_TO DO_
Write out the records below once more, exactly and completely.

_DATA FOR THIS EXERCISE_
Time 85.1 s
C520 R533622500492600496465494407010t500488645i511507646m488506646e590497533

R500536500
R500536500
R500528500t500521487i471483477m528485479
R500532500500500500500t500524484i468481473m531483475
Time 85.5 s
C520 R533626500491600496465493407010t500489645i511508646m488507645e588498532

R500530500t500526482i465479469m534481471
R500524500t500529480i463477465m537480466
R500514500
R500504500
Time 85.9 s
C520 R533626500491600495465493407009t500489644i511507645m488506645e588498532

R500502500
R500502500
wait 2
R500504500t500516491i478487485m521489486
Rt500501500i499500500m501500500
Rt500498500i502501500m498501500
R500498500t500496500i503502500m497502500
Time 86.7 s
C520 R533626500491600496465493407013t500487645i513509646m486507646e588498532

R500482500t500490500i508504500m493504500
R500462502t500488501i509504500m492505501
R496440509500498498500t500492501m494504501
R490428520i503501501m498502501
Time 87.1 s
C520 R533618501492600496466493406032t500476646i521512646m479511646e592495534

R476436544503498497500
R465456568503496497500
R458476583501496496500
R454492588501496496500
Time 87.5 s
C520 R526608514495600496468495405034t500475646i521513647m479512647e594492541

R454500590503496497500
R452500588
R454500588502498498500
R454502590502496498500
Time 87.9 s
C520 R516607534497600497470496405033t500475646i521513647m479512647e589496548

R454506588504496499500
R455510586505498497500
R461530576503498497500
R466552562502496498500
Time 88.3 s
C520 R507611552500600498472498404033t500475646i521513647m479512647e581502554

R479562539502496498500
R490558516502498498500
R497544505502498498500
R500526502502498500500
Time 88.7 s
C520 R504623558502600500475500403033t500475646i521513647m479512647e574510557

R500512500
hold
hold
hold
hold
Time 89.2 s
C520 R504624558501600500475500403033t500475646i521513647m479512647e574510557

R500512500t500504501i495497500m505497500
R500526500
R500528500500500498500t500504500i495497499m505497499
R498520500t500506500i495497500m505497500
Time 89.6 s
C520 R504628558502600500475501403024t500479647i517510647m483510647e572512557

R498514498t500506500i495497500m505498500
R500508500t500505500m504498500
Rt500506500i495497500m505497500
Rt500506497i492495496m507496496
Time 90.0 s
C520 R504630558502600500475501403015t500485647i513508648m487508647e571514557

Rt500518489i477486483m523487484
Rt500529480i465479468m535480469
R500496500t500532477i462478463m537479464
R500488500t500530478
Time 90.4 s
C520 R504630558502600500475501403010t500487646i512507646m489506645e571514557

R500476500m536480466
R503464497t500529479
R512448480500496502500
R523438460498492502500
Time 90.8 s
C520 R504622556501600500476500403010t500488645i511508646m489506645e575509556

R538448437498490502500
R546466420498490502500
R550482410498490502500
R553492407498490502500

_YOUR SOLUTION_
Time 85.1 s
C520 R533622500492600496465494407010t500488645i511507646m488506646e590497533

R500536500
R500536500
R500528500t500521487i471483477m528485479
R500532500500500500500t500524484i468481473m531483475
Time 85.5 s
C520 R533626500491600496465493407010t500489645i511508646m488507645e588498532

R500530500t500526482i465479469m534481471
R500524500t500529480i463477465m537480466
R500514500
R500504500
Time 85.9 s
C520 R533626500491600495465493407009t500489644i511507645m488506645e588498532

R500502500
R500502500
wait 2
R500504500t500516491i478487485m521489486
Rt500501500i499500500m501500500
Rt500498500i502501500m498501500
R500498500t500496500i503502500m497502500
Time 86.7 s
C520 R533626500491600496465493407013t500487645i513509646m486507646e588498532

R500482500t500490500i508504500m493504500
R500462502t500488501i509504500m492505501
R496440509500498498500t500492501m494504501
R490428520i503501501m498502501
Time 87.1 s
C520 R533618501492600496466493406032t500476646i521512646m479511646e592495534

R476436544503498497500
R465456568503496497500
R458476583501496496500
R454492588501496496500
Time 87.5 s
C520 R526608514495600496468495405034t500475646i521513647m479512647e594492541

R454500590503496497500
R452500588
R454500588502498498500
R454502590502496498500
Time 87.9 s
C520 R516607534497600497470496405033t500475646i521513647m479512647e589496548

R454506588504496499500
R455510586505498497500
R461530576503498497500
R466552562502496498500
Time 88.3 s
C520 R507611552500600498472498404033t500475646i521513647m479512647e581502554

R479562539502496498500
R490558516502498498500
R497544505502498498500
R500526502502498500500
Time 88.7 s
C520 R504623558502600500475500403033t500475646i521513647m479512647e574510557

R500512500
hold
hold
hold
hold
Time 89.2 s
C520 R504624558501600500475500403033t500475646i521513647m479512647e574510557

R500512500t500504501i495497500m505497500
R500526500
R500528500500500498500t500504500i495497499m505497499
R498520500t500506500i495497500m505497500
Time 89.6 s
C520 R504628558502600500475501403024t500479647i517510647m483510647e572512557

R498514498t500506500i495497500m505498500
R500508500t500505500m504498500
Rt500506500i495497500m505497500
Rt500506497i492495496m507496496
Time 90.0 s
C520 R504630558502600500475501403015t500485647i513508648m487508647e571514557

Rt500518489i477486483m523487484
Rt500529480i465479468m535480469
R500496500t500532477i462478463m537479464
R500488500t500530478
Time 90.4 s
C520 R504630558502600500475501403010t500487646i512507646m489506645e571514557

R500476500m536480466
R503464497t500529479
R512448480500496502500
R523438460498492502500
Time 90.8 s
C520 R504622556501600500476500403010t500488645i511508646m489506645e575509556

R538448437498490502500
R546466420498490502500
R550482410498490502500
R553492407498490502500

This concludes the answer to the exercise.